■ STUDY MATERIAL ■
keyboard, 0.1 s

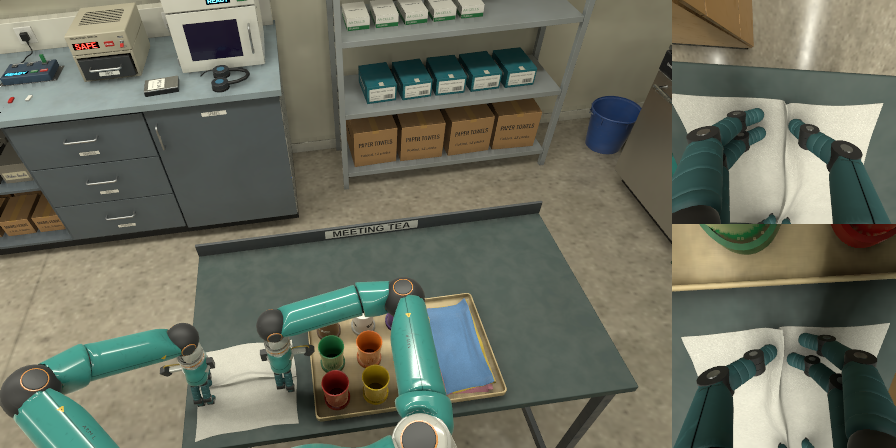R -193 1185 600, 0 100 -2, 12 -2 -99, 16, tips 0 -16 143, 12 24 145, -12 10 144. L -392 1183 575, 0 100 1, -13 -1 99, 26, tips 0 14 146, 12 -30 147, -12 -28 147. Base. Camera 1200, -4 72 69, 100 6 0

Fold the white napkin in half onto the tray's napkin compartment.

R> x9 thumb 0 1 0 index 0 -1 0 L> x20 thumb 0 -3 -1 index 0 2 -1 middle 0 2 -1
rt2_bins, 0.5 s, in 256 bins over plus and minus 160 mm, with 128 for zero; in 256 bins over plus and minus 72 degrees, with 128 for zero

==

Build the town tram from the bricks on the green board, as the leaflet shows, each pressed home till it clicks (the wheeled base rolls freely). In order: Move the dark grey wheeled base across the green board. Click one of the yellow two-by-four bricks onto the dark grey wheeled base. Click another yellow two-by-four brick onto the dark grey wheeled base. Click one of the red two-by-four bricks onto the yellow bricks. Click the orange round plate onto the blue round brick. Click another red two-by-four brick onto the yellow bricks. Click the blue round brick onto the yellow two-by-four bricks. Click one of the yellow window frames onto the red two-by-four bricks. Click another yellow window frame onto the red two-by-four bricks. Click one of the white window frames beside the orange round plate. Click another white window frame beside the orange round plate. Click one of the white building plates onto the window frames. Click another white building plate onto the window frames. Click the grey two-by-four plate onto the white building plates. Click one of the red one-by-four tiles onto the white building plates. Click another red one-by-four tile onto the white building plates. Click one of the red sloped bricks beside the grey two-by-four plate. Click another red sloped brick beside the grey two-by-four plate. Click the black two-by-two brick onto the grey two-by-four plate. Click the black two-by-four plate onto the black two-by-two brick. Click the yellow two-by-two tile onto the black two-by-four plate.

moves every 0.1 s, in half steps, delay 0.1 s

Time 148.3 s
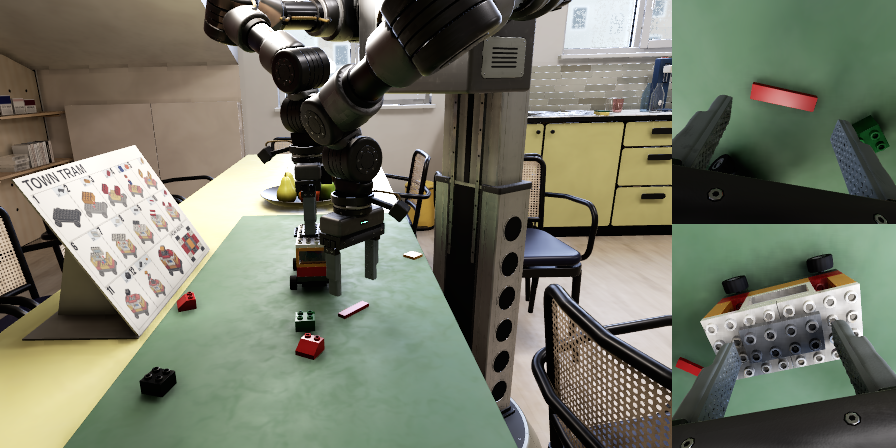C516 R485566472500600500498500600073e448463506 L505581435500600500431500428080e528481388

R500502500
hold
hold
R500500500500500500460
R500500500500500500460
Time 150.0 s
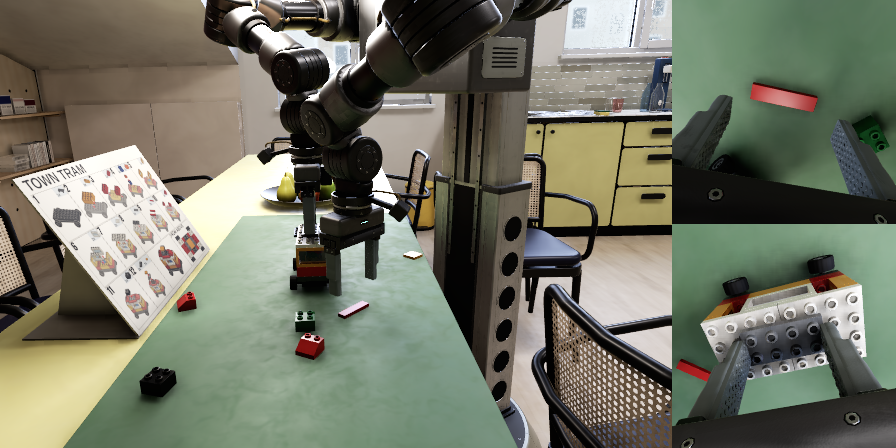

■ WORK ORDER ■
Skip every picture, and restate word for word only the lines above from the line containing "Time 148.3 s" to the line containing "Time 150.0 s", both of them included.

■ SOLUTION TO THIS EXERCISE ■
Time 148.3 s
C516 R485566472500600500498500600073e448463506 L505581435500600500431500428080e528481388

R500502500
hold
hold
R500500500500500500460
R500500500500500500460
Time 150.0 s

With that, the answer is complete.